Perturbation Theory of Liquids: Weeks Chandler Anderson Model To put simply, what is the big deal about the WCA model of describing solutes in liquid theory?
I understand that the WCA model splits the potential into a repulsive force component, and an attractive force perturbation. This simplifies the mathematics of the way intermolecular interactions can be handled when we move step by step from describing ideal gases to interacting systems and then to liquids. What makes this perturbation model so prevalent across liquid theory research, aside from simplifying calculations? Also, why does this model not hold when describing liquid-vapor interfaces?
For context, I'm working with biological solutes in water.
 A: Welcome to Physics StackExchange! I'll try and give an answer, but I'm not sure if it is exactly what you are looking for.
Firstly, the WCA approach is popular because it is quite accurate, for simple liquids, not just because it simplifies the mathematics. It is very difficult to construct a proper theory of liquids, i.e. one which takes the interactions between atoms as input, and predicts the structure and thermodynamics. It is not just a question of moving step by step from the ideal (and non-ideal) gas as a starting point. If you want to look into the details, the book by J-P Hansen and IR McDonald, Theory of Simple Liquids gives them, but you may have done that already.
The division of the potential by WCA separates the problem in a physically useful way. The repulsive forces dictate the structure of the liquid, and this is related back to the hard sphere model system, for which some fairly accurate analytical and numerical results are available. The thermodynamics of the hard sphere system is also fairly well understood: it is completely dictated by entropy effects, as there are no interaction energies at all. The attractive forces do not have much effect on the structure, so they are suitable to treat in a perturbative way: to a large extent this handles the energetics. The method generalizes in a straightforward way to liquid mixtures, and hence is applicable to discuss the structure and energetics of solvent around solute. I have to say, though, that the proper treatment of solutes in water, including the tetrahedral hydrogen-bond network, hydrophobic effects and so on, is not trivial. David Chandler made contributions in all these areas, and you might be interested in his autobiographical review which was published around the time of his death last year in Ann Rev Phys Chem, 68, 19 (2017).

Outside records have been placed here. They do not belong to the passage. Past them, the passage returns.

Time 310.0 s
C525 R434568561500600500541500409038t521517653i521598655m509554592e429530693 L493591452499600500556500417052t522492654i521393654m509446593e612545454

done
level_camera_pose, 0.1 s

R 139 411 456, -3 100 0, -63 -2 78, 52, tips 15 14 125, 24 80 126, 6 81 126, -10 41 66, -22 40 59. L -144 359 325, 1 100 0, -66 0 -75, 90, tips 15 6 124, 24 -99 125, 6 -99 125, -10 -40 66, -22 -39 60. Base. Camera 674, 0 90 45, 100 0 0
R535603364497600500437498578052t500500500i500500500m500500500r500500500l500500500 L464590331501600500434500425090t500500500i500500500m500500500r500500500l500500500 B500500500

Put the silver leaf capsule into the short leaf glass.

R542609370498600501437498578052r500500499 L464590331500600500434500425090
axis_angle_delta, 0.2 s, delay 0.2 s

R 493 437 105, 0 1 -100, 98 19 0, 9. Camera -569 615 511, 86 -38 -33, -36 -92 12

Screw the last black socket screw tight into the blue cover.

The WCA approach was formulated for homogeneous liquids, and not intended to directly address the liquid-vapour interface. For that you need something extra. Probably the most successful approach is density functional theory in which the free energy of the system is minimized with respect to variations in the local density. The simplest version of this requires information regarding the homogeneous system as a function of bulk density: a local free energy density, and an estimate of the direct correlation function, which underpins the liquid structure. In principle, the WCA approach could provide these quantities, but it doesn't work out well enough: as pointed out by Lutsko, also published in J Chem Phys, 127, 054701 (2007), WCA is not accurate enough at low densities and fails to reproduce the second virial coefficient of the gas, or the low-density limit of the direct correlation function. So, typically, different approximations are used to describe the liquid-vapour interface by density functional theory.